CCSR Very low PSNR

I have been following your works on SR and thank you for such a super fast architecture !!

I trained CCSR-v2 on a dataset that already contains the LR-HR pairs.

So I removed the degradation process of RealESR-GAN to generate LR and rewrote the dataloader to fetch the LR-HR pairs from the disk.

My dataloader looks like this:

class CustomPairedDataset(data.Dataset):
    def __init__(
            self,
            gt_file=None,  # Path to the file containing GT image paths
            lq_file=None,  # Path to the file containing LQ image paths
            tokenizer=None,
            gt_ratio=0,  # Probability to use GT as LQ
    ):
        super(CustomPairedDataset, self).__init__()

        self.gt_ratio = gt_ratio

        # Load GT and LQ image paths from text files
        with open(gt_file, 'r') as f:
            self.gt_list = [line.strip() for line in f.readlines()]
        with open(lq_file, 'r') as f:
            self.lq_list = [line.strip() for line in f.readlines()]

        # Ensure GT and LQ lists have the same length
        assert len(self.gt_list) == len(self.lq_list), "GT and LQ lists must have the same length"
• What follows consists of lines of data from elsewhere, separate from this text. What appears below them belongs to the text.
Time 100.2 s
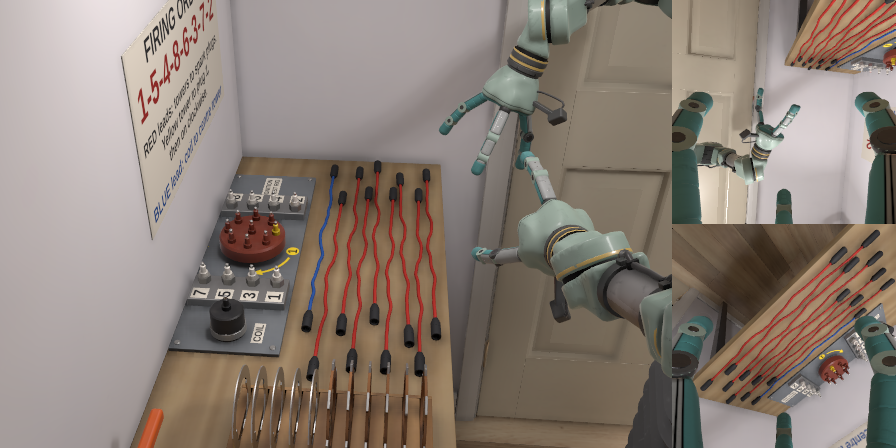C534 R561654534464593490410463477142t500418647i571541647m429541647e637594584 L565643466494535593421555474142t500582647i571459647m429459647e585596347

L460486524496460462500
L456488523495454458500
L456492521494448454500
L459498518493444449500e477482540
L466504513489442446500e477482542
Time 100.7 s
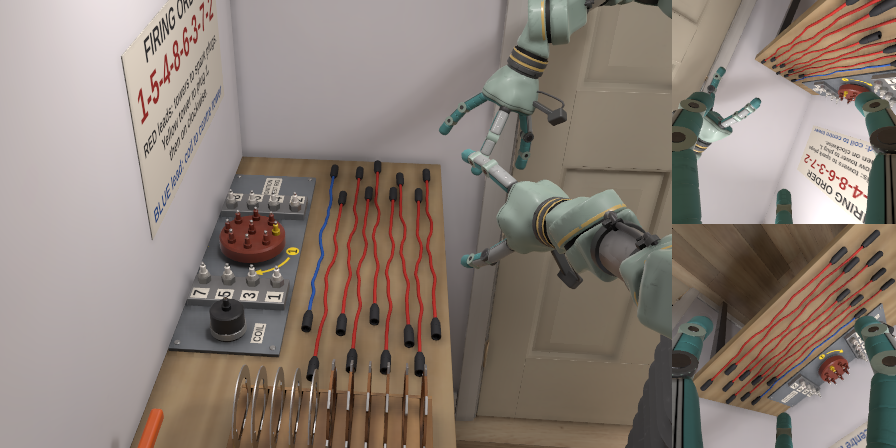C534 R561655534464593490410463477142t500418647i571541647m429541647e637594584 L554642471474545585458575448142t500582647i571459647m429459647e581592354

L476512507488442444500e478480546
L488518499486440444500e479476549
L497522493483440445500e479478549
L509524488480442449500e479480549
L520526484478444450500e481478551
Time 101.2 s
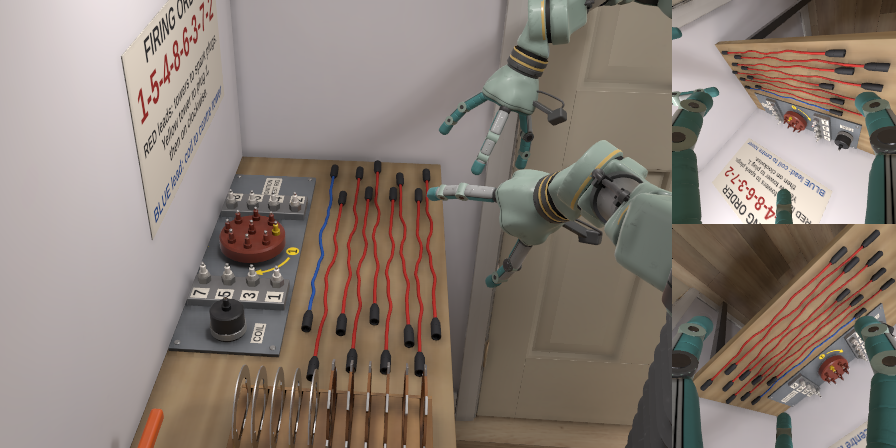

        # Image preprocessing pipeline
        self.img_preproc = transforms.Compose([
            #transforms.RandomCrop((512, 512)),
            #transforms.Resize((512, 512)),
            #transforms.RandomHorizontalFlip(),
        ])

        self.tokenizer = tokenizer

    def tokenize_caption(self, caption=""):
        inputs = self.tokenizer(
            caption, max_length=self.tokenizer.model_max_length, padding="max_length", truncation=True, return_tensors="pt"
        )
        return inputs.input_ids

    def __getitem__(self, index):
        # Load GT and LQ images
        gt_path = self.gt_list[index]
        lq_path = self.lq_list[index]

        gt_img = Image.open(gt_path).convert('RGB')
        lq_img = Image.open(lq_path).convert('RGB')
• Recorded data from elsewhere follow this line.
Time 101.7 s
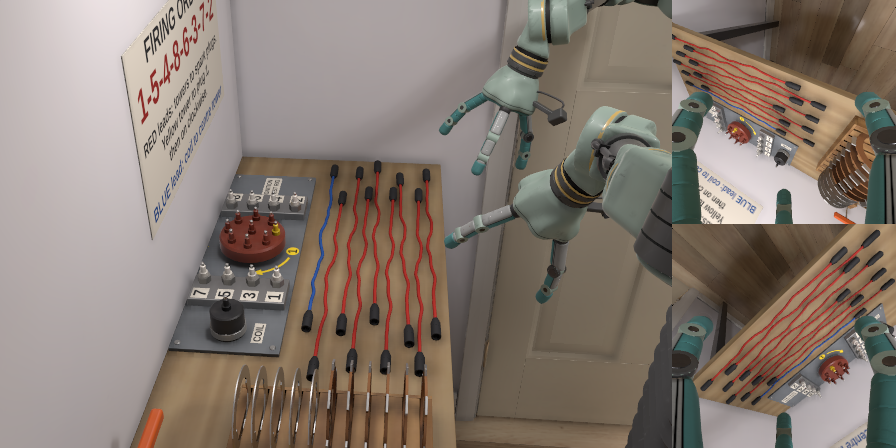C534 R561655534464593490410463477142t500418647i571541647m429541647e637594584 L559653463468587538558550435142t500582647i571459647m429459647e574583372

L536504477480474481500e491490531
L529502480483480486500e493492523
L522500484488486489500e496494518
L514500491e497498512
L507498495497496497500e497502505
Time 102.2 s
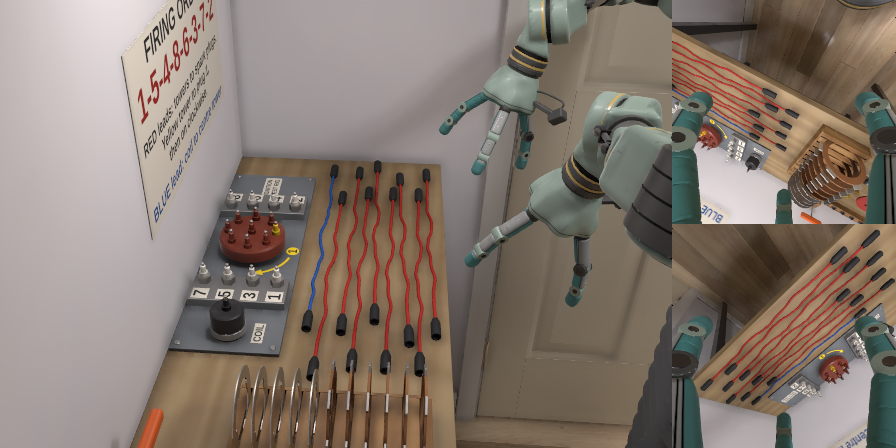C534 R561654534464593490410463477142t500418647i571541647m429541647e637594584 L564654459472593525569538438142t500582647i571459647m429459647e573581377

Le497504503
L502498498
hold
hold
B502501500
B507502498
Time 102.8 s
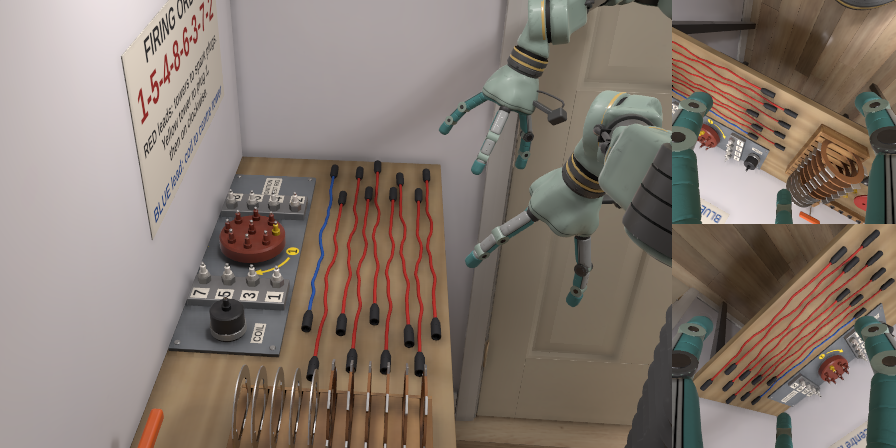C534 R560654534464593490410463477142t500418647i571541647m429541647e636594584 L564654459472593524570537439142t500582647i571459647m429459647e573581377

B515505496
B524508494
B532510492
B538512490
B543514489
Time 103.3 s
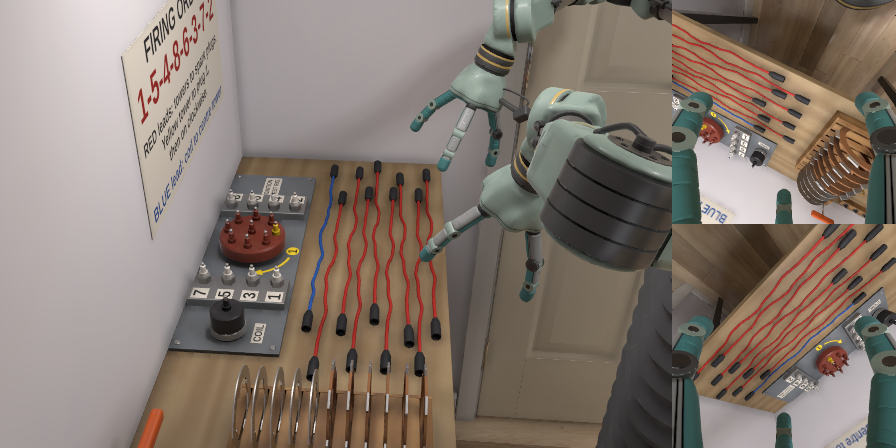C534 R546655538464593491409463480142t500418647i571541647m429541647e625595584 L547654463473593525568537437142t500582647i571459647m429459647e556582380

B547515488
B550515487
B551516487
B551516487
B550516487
        # Apply preprocessing to both GT and LQ images
        gt_img = self.img_preproc(gt_img)
        lq_img = self.img_preproc(lq_img)
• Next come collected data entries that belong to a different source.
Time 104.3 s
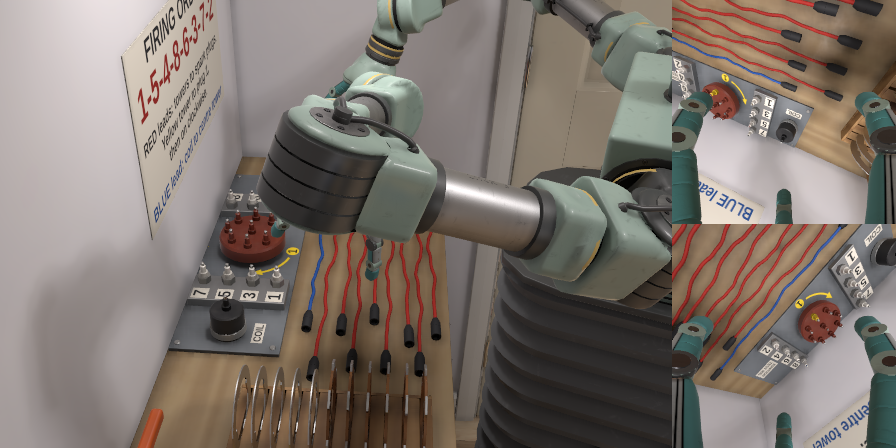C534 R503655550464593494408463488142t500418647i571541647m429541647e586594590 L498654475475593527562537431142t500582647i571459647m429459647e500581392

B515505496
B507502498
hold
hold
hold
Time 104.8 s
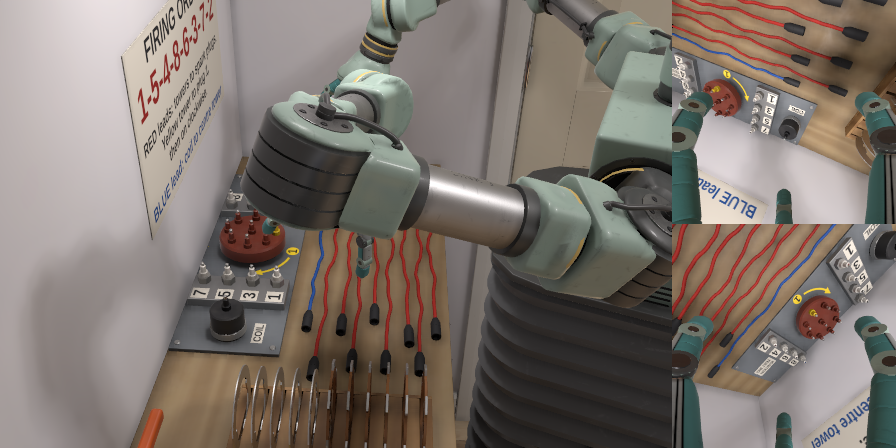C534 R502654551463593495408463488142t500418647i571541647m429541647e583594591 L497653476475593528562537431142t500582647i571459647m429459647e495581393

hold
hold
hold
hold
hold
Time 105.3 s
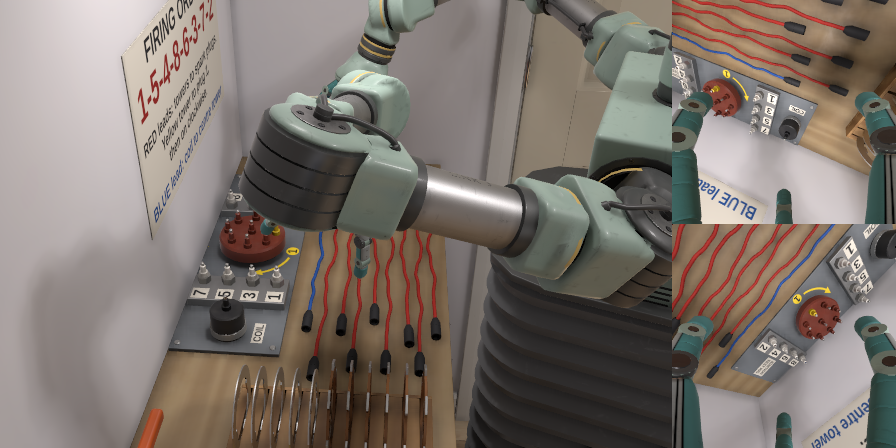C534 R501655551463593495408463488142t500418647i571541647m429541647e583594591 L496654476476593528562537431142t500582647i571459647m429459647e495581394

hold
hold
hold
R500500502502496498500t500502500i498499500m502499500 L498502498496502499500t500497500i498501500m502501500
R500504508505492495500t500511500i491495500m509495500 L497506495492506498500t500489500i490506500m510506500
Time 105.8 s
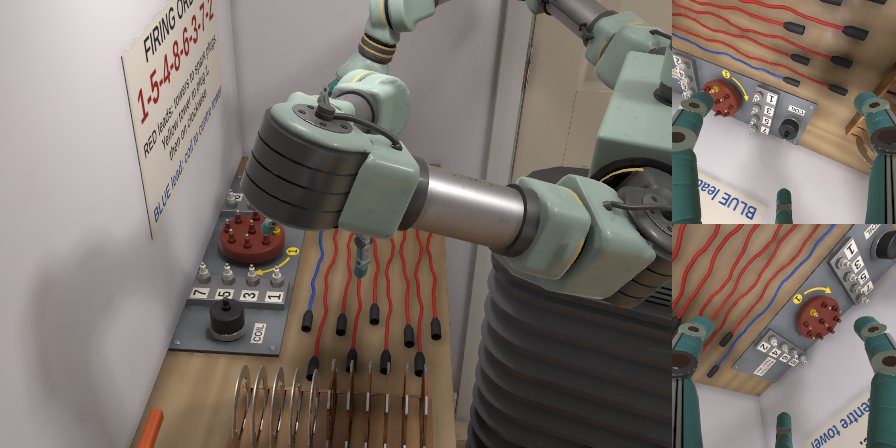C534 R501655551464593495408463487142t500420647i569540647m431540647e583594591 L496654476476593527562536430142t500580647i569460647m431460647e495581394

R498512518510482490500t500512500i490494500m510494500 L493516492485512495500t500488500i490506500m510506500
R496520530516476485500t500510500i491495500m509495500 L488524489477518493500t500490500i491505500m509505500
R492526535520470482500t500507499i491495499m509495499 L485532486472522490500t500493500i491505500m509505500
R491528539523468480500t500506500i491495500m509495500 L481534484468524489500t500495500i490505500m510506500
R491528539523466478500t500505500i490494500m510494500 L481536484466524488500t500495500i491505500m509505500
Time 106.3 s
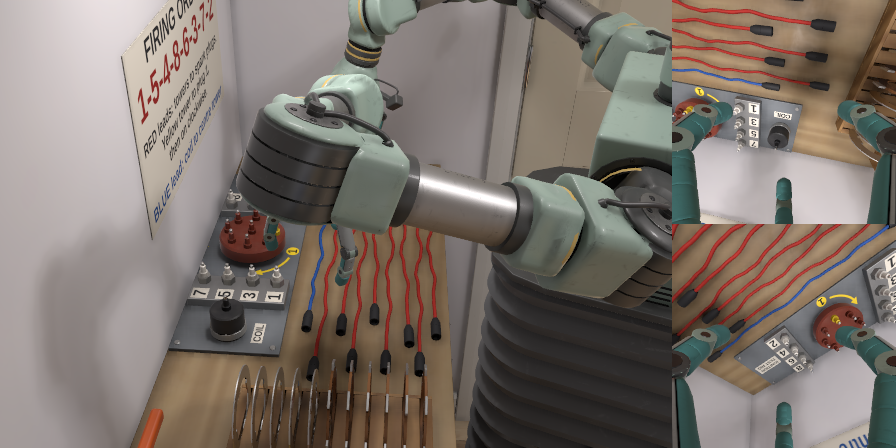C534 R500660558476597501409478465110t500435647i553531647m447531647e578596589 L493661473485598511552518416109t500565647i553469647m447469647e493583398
        # Convert images to tensors and normalize
        gt_img = transforms.ToTensor()(gt_img)  # [0, 1]
        lq_img = transforms.ToTensor()(lq_img)  # [0, 1]

        # No caption used
        lq_caption = ''

        # Prepare the output dictionary
        example = dict()
        example["conditioning_pixel_values"] = lq_img.squeeze(0)  # [0, 1]
        example["pixel_values"] = gt_img.squeeze(0) * 2.0 - 1.0  # [-1, 1]
        example["input_caption"] = self.tokenize_caption(caption=lq_caption).squeeze(0)


        return example

    def __len__(self):
        return len(self.gt_list)

The rest of the things used for training are same as default.

The stage1 training converged very quickly < 200 epochs:

The stage2 training with 'num_inference_steps=1' looks like this:

But the PSNR & SSIM are very low on test data:

My LR-HR pairs (512x512) looks like this:

,

How to improve the performance ?

Does the text prompts for tokenize_caption() make a huge difference on microscopic images like this?

Also during inference, when I set --added_prompt=None and --negative_prompt=None . But that does not make any difference and psnr remains the same.

Due to resource constrains I can only run a single step on my GPU.

Feb 26 '25 09:02 ManuBN786

Thanks for your question. The weights of GAN loss lambda_disc and LPIPS loss lambda_lpips in stage 2 can be reduced for a better PSNR value.

Mar 25 '25 11:03 csslc

Yes but for a single step these parameters have no real effect !

So no improvements.

If I set the VAE & UNet to trainable it's not showing any improvements too !

or should I train the VAE & UNet seperately & then include them in the CCSR & train the stage1 & 2 again?

Apr 17 '25 07:04 ManuBN786

Training VAE separately, and then putting it back into the CCSR improved the performance a little bit .

I think if I want to use single step, the performance gains a very minimal.

Aug 04 '25 11:08 ManuBN786